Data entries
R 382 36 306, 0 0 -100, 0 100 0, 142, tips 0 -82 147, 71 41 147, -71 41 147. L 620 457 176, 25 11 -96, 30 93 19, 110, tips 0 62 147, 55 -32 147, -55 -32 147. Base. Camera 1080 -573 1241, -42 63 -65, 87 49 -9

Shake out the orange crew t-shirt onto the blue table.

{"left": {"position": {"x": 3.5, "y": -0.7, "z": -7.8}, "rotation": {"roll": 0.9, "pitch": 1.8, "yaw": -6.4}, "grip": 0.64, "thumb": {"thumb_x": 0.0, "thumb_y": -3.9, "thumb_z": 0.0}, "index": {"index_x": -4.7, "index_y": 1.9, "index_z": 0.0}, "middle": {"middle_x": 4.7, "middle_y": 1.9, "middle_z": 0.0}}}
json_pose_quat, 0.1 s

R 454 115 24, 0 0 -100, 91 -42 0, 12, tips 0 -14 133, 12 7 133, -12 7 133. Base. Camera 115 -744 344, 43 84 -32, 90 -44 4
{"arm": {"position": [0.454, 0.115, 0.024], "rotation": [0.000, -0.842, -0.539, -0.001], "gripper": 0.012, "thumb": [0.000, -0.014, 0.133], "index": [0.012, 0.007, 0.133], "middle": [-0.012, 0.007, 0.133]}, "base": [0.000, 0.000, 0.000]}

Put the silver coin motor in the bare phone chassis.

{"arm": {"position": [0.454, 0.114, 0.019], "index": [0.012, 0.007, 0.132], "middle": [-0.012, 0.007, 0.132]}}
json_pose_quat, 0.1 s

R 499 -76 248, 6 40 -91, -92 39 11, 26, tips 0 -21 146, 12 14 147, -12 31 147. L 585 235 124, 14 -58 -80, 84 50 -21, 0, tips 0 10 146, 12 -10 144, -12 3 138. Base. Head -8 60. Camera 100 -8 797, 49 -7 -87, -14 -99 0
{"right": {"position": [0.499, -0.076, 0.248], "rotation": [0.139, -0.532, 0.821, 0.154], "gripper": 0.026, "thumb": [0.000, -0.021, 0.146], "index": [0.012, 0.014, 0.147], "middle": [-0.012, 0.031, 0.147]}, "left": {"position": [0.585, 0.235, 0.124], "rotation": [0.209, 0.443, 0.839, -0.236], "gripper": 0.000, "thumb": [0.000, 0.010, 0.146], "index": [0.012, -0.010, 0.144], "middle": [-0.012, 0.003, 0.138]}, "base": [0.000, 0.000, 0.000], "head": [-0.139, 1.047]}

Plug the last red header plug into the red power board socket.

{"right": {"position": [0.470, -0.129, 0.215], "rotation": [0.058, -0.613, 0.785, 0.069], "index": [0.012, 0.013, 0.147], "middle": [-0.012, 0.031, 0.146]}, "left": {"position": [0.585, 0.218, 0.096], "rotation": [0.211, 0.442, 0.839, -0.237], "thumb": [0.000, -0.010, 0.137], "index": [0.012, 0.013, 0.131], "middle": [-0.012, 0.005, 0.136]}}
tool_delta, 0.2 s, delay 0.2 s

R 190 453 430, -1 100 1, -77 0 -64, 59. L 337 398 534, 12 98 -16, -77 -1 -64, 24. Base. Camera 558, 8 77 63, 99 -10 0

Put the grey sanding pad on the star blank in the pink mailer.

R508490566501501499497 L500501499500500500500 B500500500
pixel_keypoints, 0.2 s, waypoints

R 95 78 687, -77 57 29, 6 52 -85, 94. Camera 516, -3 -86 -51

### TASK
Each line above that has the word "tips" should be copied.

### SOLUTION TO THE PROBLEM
R 382 36 306, 0 0 -100, 0 100 0, 142, tips 0 -82 147, 71 41 147, -71 41 147. L 620 457 176, 25 11 -96, 30 93 19, 110, tips 0 62 147, 55 -32 147, -55 -32 147. Base. Camera 1080 -573 1241, -42 63 -65, 87 49 -9
R 454 115 24, 0 0 -100, 91 -42 0, 12, tips 0 -14 133, 12 7 133, -12 7 133. Base. Camera 115 -744 344, 43 84 -32, 90 -44 4
R 499 -76 248, 6 40 -91, -92 39 11, 26, tips 0 -21 146, 12 14 147, -12 31 147. L 585 235 124, 14 -58 -80, 84 50 -21, 0, tips 0 10 146, 12 -10 144, -12 3 138. Base. Head -8 60. Camera 100 -8 797, 49 -7 -87, -14 -99 0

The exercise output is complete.